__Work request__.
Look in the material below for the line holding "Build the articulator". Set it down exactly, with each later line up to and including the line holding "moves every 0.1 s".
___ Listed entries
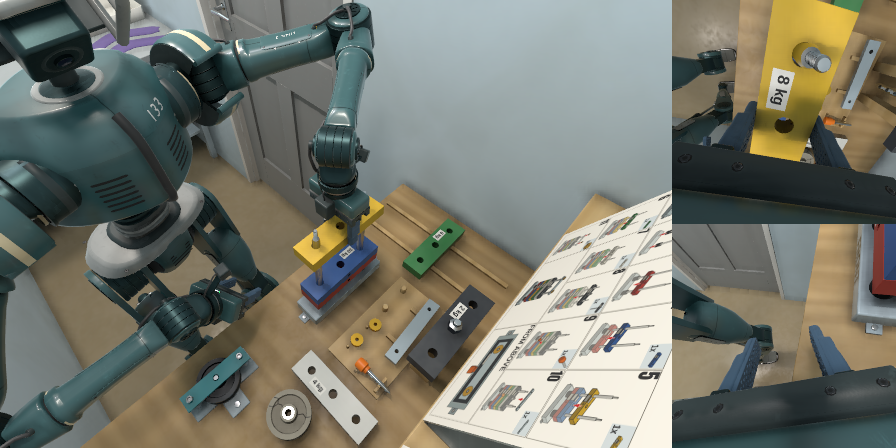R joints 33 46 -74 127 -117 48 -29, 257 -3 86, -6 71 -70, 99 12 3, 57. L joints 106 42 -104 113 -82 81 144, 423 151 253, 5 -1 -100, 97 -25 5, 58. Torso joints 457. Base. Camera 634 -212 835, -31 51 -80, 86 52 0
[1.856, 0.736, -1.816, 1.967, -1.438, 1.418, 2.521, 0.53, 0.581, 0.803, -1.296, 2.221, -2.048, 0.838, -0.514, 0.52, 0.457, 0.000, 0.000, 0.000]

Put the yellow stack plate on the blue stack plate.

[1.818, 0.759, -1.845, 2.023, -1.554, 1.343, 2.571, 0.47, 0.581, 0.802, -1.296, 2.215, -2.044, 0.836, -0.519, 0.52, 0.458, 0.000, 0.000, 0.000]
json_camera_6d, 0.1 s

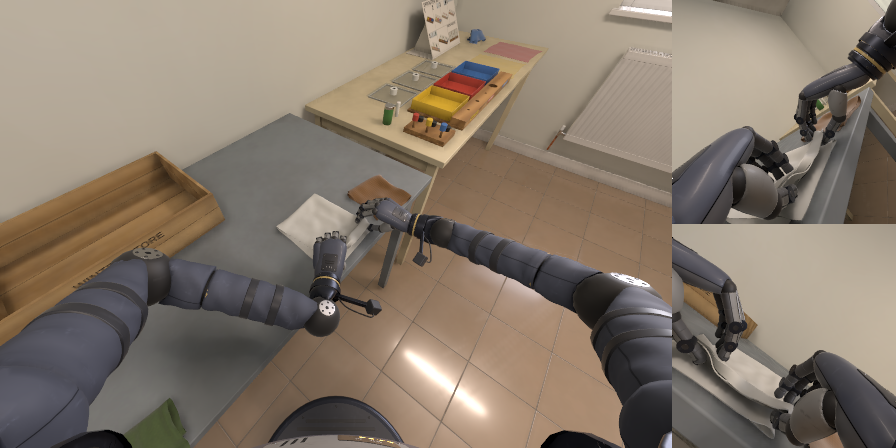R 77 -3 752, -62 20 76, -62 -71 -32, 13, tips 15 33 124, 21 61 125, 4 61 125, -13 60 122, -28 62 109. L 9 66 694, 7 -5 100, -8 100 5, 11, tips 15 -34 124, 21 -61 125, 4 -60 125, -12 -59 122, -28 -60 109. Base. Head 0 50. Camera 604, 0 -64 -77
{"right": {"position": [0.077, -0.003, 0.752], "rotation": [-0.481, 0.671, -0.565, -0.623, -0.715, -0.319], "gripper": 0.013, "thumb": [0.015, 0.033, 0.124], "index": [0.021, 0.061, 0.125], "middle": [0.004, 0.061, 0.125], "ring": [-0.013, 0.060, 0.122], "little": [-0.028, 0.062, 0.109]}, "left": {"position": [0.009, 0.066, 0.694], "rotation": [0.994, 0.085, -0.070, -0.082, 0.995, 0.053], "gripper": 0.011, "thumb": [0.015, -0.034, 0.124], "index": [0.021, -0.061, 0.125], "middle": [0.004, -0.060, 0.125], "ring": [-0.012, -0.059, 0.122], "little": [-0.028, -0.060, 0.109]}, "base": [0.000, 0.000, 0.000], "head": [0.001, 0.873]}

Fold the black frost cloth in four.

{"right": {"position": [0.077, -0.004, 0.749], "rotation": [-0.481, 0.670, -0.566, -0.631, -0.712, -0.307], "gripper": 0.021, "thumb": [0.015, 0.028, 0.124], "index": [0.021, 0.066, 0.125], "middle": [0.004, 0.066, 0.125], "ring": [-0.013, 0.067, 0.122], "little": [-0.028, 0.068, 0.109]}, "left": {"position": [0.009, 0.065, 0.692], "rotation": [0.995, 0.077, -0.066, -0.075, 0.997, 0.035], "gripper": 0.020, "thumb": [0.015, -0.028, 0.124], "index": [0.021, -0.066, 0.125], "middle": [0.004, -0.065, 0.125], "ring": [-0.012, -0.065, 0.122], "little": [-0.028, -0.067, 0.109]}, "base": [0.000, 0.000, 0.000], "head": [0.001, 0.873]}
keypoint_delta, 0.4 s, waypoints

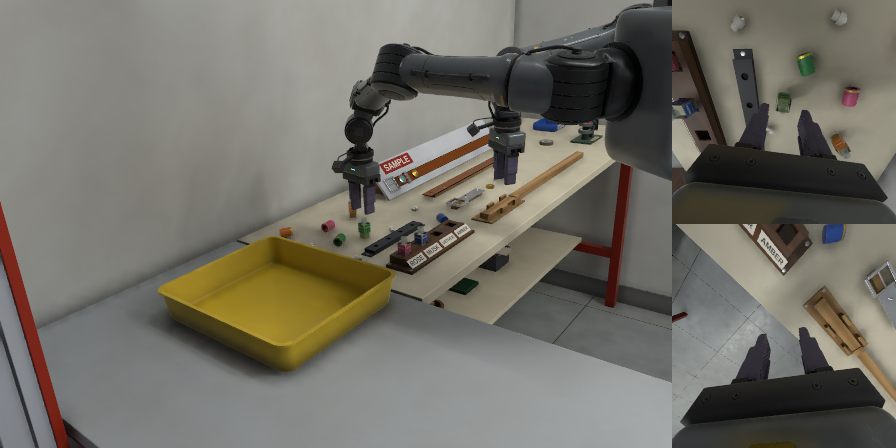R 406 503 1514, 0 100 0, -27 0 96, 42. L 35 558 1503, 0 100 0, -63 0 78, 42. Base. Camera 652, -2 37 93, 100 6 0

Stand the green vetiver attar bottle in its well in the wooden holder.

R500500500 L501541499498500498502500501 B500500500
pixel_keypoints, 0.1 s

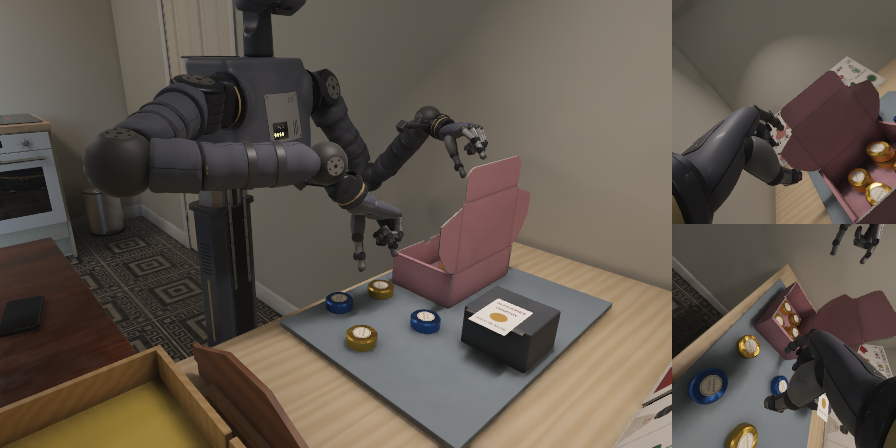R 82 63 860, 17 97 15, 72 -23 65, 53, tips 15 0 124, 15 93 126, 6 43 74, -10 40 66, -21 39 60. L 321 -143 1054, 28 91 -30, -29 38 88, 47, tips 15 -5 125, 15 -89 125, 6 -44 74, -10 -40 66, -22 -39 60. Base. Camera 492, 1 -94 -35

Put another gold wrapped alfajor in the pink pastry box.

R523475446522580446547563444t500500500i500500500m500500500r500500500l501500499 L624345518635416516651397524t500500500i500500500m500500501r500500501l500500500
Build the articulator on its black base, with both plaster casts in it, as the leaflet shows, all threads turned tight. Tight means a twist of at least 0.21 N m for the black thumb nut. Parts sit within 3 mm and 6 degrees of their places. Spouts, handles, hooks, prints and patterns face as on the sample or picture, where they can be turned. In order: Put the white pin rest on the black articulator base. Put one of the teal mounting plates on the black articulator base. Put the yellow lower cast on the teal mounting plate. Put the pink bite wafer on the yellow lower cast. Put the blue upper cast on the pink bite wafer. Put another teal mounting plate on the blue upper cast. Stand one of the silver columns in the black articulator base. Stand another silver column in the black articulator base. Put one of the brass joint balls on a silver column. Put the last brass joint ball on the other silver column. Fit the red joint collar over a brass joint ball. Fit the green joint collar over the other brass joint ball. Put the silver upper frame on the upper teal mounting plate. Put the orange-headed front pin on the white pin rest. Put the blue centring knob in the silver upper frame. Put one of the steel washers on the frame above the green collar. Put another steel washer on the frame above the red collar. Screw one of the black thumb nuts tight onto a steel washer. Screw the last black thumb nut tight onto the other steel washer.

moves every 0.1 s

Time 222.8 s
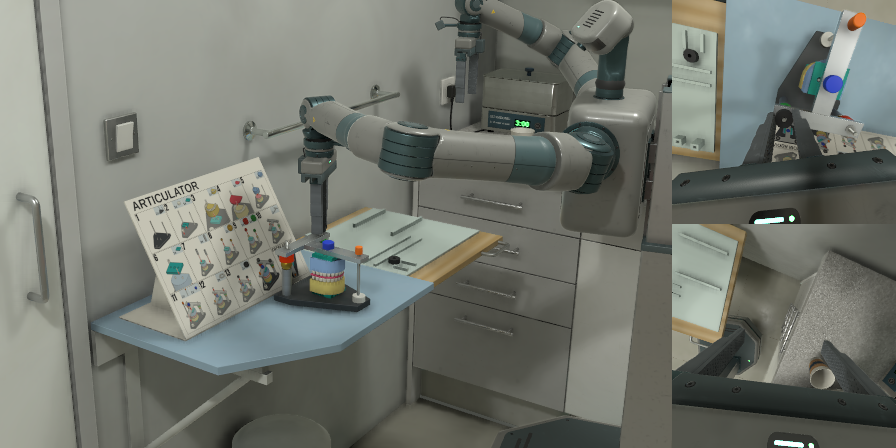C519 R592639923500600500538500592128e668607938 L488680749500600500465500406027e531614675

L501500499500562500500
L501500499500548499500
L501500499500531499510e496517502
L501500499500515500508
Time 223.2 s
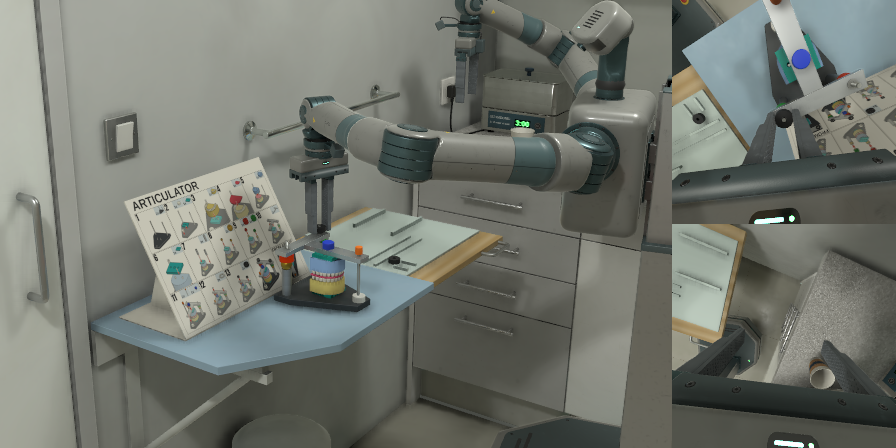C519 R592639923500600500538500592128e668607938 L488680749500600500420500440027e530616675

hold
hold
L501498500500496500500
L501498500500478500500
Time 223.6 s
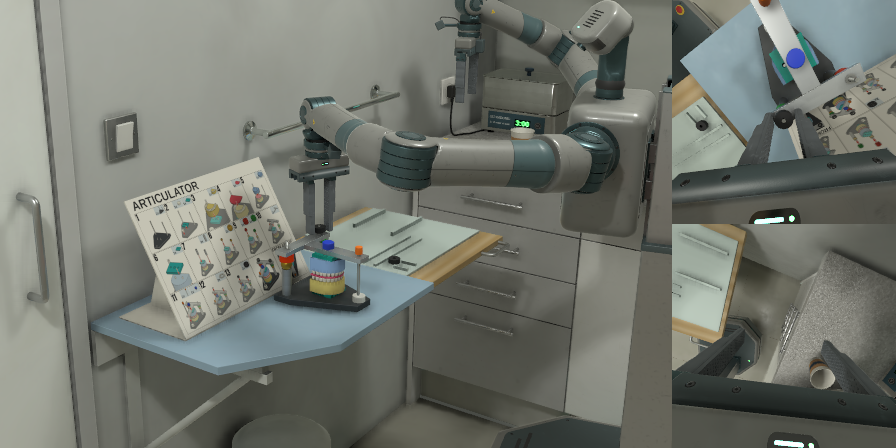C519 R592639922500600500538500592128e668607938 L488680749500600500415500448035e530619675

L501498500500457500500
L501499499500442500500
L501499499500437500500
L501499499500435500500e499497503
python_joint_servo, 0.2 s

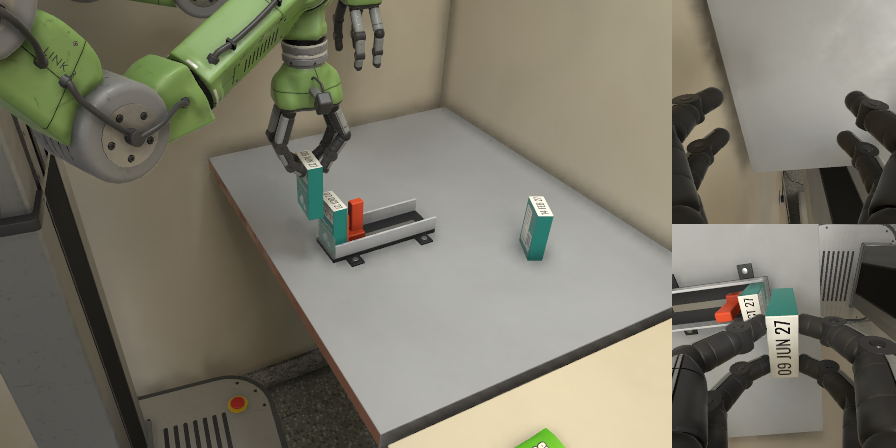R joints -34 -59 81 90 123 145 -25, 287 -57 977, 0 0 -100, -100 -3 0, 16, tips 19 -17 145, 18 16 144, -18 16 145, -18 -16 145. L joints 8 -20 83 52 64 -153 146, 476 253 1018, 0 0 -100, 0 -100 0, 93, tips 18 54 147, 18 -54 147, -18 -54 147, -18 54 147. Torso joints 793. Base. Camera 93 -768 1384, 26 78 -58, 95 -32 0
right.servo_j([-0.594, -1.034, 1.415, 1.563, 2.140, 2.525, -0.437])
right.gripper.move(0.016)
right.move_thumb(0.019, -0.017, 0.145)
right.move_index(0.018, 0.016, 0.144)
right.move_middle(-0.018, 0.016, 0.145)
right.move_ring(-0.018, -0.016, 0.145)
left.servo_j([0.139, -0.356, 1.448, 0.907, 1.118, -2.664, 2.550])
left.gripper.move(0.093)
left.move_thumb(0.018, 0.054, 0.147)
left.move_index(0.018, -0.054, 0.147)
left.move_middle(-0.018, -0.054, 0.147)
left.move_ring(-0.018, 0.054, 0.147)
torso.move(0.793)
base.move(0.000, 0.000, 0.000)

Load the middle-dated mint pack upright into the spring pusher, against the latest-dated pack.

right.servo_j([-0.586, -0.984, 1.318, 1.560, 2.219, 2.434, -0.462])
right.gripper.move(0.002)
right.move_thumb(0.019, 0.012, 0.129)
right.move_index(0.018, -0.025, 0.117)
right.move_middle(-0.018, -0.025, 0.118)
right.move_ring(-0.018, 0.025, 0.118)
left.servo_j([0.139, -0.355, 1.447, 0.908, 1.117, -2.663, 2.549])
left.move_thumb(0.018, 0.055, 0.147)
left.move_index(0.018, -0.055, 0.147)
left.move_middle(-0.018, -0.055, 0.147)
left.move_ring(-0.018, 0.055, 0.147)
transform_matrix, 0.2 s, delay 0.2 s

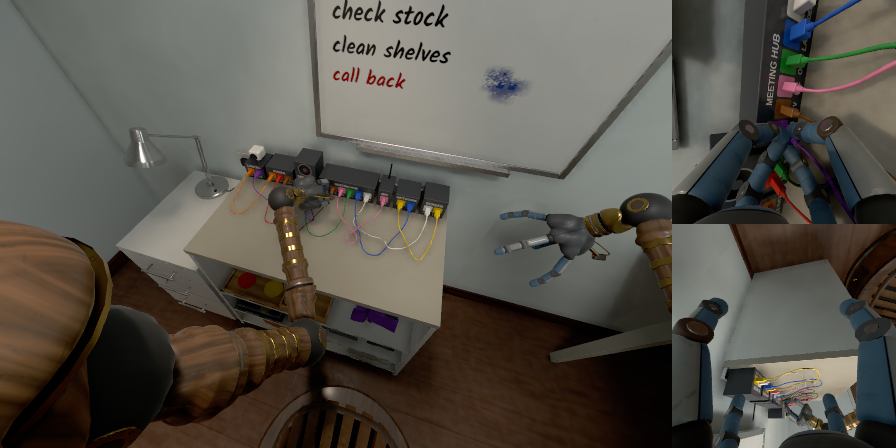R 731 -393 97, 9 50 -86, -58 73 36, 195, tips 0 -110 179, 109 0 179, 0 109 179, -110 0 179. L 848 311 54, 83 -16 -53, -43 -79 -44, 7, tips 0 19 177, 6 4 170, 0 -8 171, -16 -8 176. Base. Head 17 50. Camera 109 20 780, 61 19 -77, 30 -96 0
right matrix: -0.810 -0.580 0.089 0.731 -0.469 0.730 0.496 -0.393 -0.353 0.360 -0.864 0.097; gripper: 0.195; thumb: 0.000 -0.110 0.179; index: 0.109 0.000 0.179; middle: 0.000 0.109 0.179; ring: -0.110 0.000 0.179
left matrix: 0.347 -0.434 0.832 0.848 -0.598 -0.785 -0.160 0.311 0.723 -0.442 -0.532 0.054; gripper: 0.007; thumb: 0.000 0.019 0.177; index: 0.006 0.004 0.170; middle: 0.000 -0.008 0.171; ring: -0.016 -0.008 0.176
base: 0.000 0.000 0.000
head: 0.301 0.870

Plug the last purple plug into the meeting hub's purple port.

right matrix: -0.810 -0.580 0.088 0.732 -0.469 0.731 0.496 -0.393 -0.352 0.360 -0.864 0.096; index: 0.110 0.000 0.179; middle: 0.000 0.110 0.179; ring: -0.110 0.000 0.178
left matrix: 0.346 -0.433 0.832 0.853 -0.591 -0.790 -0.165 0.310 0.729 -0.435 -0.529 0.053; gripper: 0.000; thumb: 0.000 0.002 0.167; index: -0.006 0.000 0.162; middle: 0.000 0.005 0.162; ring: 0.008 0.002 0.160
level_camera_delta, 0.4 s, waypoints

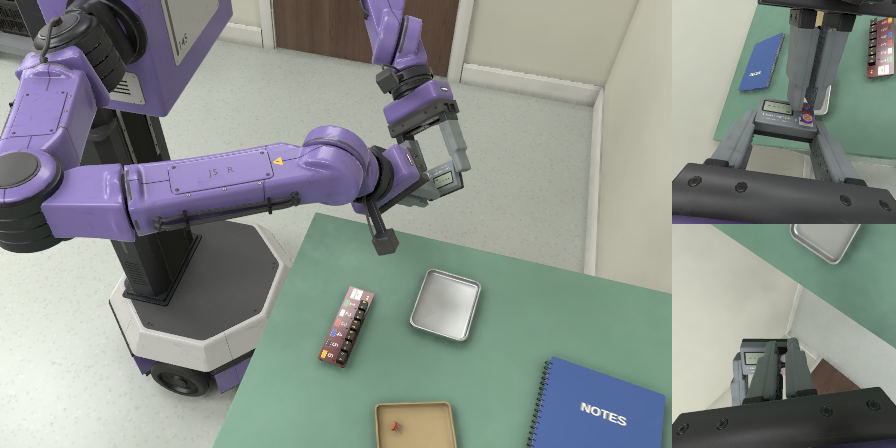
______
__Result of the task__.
Build the articulator on its black base, with both plaster casts in it, as the leaflet shows, all threads turned tight. Tight means a twist of at least 0.21 N m for the black thumb nut. Parts sit within 3 mm and 6 degrees of their places. Spouts, handles, hooks, prints and patterns face as on the sample or picture, where they can be turned. In order: Put the white pin rest on the black articulator base. Put one of the teal mounting plates on the black articulator base. Put the yellow lower cast on the teal mounting plate. Put the pink bite wafer on the yellow lower cast. Put the blue upper cast on the pink bite wafer. Put another teal mounting plate on the blue upper cast. Stand one of the silver columns in the black articulator base. Stand another silver column in the black articulator base. Put one of the brass joint balls on a silver column. Put the last brass joint ball on the other silver column. Fit the red joint collar over a brass joint ball. Fit the green joint collar over the other brass joint ball. Put the silver upper frame on the upper teal mounting plate. Put the orange-headed front pin on the white pin rest. Put the blue centring knob in the silver upper frame. Put one of the steel washers on the frame above the green collar. Put another steel washer on the frame above the red collar. Screw one of the black thumb nuts tight onto a steel washer. Screw the last black thumb nut tight onto the other steel washer.

moves every 0.1 s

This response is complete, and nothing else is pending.